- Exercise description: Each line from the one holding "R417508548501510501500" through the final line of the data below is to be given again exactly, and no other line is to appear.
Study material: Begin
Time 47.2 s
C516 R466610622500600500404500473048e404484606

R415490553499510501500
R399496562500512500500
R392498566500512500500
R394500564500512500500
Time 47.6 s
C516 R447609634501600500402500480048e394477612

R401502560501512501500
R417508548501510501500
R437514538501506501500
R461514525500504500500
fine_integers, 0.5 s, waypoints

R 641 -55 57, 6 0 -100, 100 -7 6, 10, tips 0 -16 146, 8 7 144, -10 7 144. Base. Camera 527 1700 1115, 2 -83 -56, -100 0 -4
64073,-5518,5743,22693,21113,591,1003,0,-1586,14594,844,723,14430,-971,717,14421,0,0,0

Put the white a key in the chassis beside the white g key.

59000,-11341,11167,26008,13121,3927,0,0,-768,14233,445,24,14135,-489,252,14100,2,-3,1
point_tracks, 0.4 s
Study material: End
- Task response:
R417508548501510501500
R437514538501506501500
R461514525500504500500
fine_integers, 0.5 s, waypoints

R 641 -55 57, 6 0 -100, 100 -7 6, 10, tips 0 -16 146, 8 7 144, -10 7 144. Base. Camera 527 1700 1115, 2 -83 -56, -100 0 -4
64073,-5518,5743,22693,21113,591,1003,0,-1586,14594,844,723,14430,-971,717,14421,0,0,0

Put the white a key in the chassis beside the white g key.

59000,-11341,11167,26008,13121,3927,0,0,-768,14233,445,24,14135,-489,252,14100,2,-3,1
point_tracks, 0.4 s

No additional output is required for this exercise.